Traffickers accused of drowning 500 migrants in the Mediterranean

 AP Photo/Khalil Hamra

Traffickers are accused of ramming a boat carrying more than 500 migrants from Egypt, causing it to sink in the Mediterranean off the coast of Malta, an intergovernmental agency reports.

The account is based on reports from two survivors who were rescued and taken ashore in Sicily after spending a day and a half in the water clinging to flotation devices.

The two Palestinian men, aged 27 and 33, were picked up by a Panamanian merchant ship. They told staff from the International Organization for Migration (IOM) that they had fled Gaza through Egypt and were requesting asylum.

They said that the migrants were forced to change boats several times, but resisted moving to a boat that they did not think was safe or big enough to carry them.

When they refused to cooperate, the traffickers, in a separate boat, reportedly rammed the boat the migrants were in, causing it to sink 300 miles southeast of Malta on September 10.

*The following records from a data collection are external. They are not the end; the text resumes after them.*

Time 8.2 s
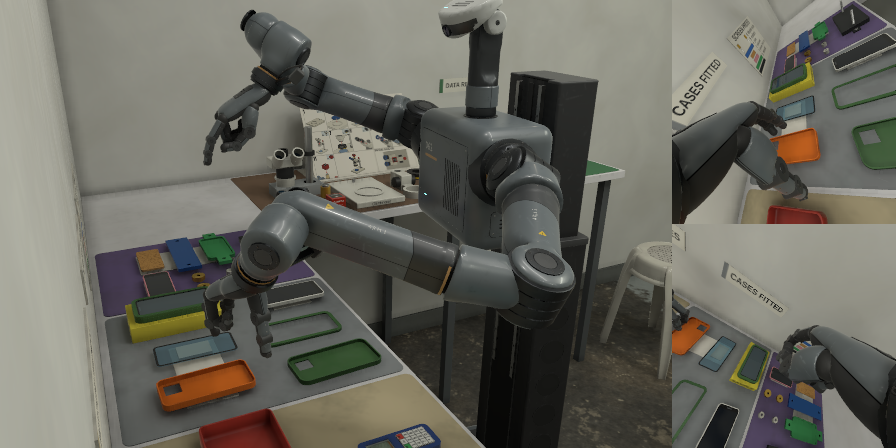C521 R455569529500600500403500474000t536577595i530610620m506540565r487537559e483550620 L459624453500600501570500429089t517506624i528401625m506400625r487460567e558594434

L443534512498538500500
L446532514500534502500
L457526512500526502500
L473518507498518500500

An IOM spokesperson said that if the reports were confirmed this was "not an accidental tragedy, but the apparent deliberate drowning of migrants by criminal gangs who extort money for their desperate journeys. Their actions are as callous as they are evil."

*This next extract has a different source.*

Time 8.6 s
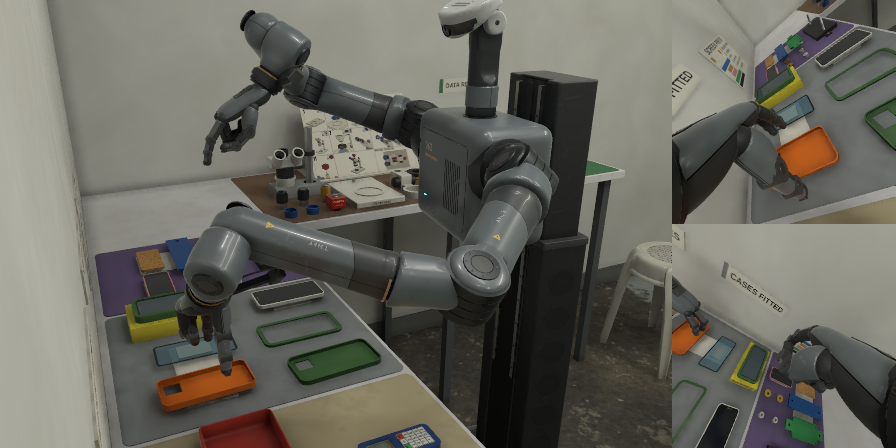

The Geneva-based IOM said it was investigating the account, which is difficult to verify since only nine others are thought to have survived.

If true, it would be the worst loss of life in the Mediterranean in decades.

On Sunday, another boat sank off the coast of Libya, and more than 200 African migrants are feared dead.

The IOM estimates that 3,000 people have died in the Mediterranean since January, far more than the 700 people who lost their life last year, and there has been a significant increase since June.

"The numbers dying off Europe's coasts are shocking and unacceptable," said IOM's director general William Lacy Swing in a statement.

"These are women, children and men who only hope for a more dignified life. The risks they take reflect their desperation and we cannot keep abandoning them to their fate," he added.

The survivors from the Malta shipwreck said they had left Egypt on September 6 with men, women and children on board. The passengers included Palestinians, Syrians, Egyptians, and Sudanese, they said.

The United Nations refugee agency reports that 130,000 people have arrived in Europe by sea already this year, more than double the numbers from last year. Italy has received more than 118,000 people, many of them rescued by the Italian navy's operation Mare Nostrum.

Angelina Jolie, the special envoy for the UNHCR, said: "There is a direct link between the conflicts in Syria and elsewhere and the rise in deaths at sea in the Mediterranean. Unless we address the root causes of these conflicts the numbers of refugees dying or unable to find protection will continue to rise."